Hi everyone!
I’m trying to develop a parallel version of Toeplitz Hashing using FFT on GPU, in CUFFT/CUDA.
And when I try to create a CUFFT 1D Plan, I get an error, which is not much explicit (CUFFT_INTERNAL_ERROR)…
The way I create the cufftPlan1d is the following:
cufftResult cufft_result;
cufftHandle plan;
cufft_result = cufftPlan1d(&plan, data_block_length, CUFFT_Z2Z, 1 );
if( cufft_result != CUFFT_SUCCESS ) {
printf( "CUFFT Error (%s)\n", cufftGetErrorString( cufft_result ) );
exit(-1);
}
The data_block_length
(an unsigned long int) is equal to 50397139 and I’m using a BATCH of 1 in CUFFT. I verified that for some greater sizes that I tried, I do not get any errors. So, I’m almost sure that is not any memory problem. In particular, for an array of complex numbers with double precision with this size, I should need 16 (2 x 8) x 50397139 = 806354224 bytes = 0.75 gigabytes (approximately) and I have a GPU with 6 gigabytes. I also made all the steps required a priori: cudaMalloc, cudaMemcpy, etc.
However, I read some forums and documentation, I have some doubts regarding some aspects:
- It is very recommended to use Batches greater than 1 in CUFFT. In that case I need to use a transform size equal to
(data_block_length / BATCH)
when I call the cufftPlan1D. It is always worthy to use batches for the CUFFT plans? - In some documentation and information I read, I noticed a lot of people mention the use of power of 2 sizes. Is this a requirement? I can never use a CUFFT plans with sizes different than a power of 2?

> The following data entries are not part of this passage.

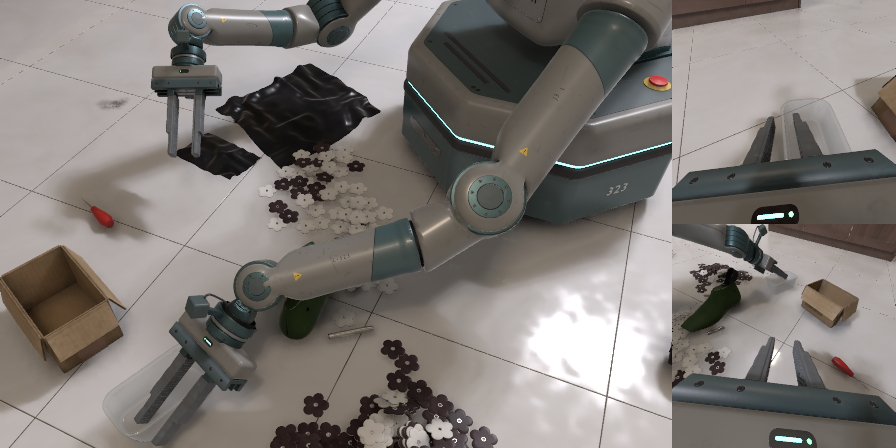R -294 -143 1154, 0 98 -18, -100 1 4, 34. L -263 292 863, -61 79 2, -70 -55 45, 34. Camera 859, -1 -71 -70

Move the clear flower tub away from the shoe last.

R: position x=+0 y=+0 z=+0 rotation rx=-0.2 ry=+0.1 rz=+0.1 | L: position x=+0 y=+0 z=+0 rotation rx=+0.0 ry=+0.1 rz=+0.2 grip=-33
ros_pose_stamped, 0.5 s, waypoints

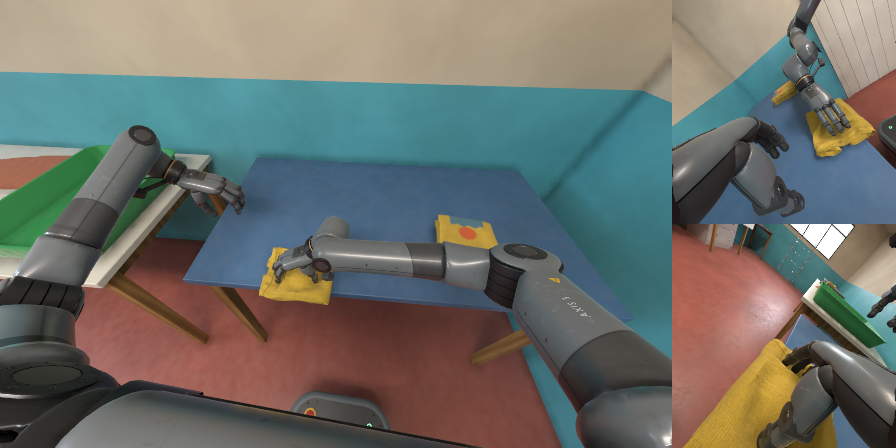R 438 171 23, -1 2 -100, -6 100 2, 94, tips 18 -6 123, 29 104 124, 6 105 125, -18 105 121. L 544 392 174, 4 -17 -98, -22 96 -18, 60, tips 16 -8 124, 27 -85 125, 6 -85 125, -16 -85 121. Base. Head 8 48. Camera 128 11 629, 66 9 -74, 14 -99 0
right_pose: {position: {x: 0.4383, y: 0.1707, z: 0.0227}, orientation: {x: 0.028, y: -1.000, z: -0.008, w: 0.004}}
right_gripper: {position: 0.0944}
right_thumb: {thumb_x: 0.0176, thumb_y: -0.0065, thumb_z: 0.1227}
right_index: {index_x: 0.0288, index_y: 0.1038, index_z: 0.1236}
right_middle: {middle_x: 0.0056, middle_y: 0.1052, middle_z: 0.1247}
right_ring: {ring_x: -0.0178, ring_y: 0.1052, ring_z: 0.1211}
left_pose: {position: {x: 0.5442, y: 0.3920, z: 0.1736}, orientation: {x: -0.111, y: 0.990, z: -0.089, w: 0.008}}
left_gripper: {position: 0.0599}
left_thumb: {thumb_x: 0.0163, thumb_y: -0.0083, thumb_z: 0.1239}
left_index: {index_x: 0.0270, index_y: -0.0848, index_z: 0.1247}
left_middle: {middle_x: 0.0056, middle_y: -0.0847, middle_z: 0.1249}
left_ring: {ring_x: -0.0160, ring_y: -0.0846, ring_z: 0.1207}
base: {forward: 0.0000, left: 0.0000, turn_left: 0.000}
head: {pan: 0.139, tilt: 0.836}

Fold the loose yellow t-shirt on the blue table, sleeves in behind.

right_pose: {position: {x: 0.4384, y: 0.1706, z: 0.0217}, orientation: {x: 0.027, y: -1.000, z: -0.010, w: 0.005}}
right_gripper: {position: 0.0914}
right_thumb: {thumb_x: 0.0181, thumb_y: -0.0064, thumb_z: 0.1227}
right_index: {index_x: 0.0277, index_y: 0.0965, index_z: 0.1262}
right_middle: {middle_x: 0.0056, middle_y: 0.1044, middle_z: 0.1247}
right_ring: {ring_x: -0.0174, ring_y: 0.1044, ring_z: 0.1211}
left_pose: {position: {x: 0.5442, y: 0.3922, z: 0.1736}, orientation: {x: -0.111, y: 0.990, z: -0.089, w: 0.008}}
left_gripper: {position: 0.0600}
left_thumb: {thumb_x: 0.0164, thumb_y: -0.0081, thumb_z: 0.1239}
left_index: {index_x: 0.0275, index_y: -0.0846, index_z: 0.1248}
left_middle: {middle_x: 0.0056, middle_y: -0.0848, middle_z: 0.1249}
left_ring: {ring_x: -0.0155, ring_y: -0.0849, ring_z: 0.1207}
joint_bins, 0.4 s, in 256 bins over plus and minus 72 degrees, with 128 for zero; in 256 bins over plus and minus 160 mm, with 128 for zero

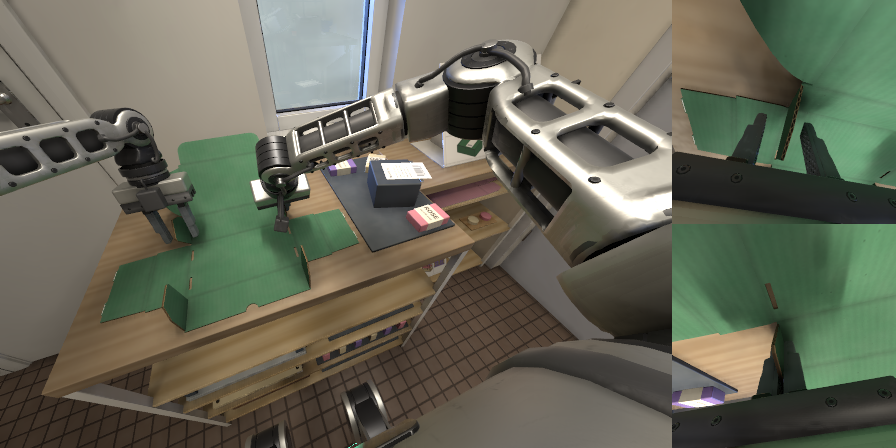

I also tried these two options by using zero padding in the remaining positions of the array to get have a size which is a power of 2. And I also tried to use batches with the original size and with power of 2 sizes with zero-padding.
In these trials, I do not get any error, but I get the wrong results. I also developed other versions of my program (in Python using SciPy functions to compute the Toeplitz matrices and fft, serial in C++ using FFTW, and in parallel C++ using FFTW with OpenMP), and I got different results from those versions (with an error around 50%, which suggests that the computation and results are maybe random)…
Can someone help me? I’m feeling a little lost, and the documentation does not help too much sometimes… :(
Thank you in advance!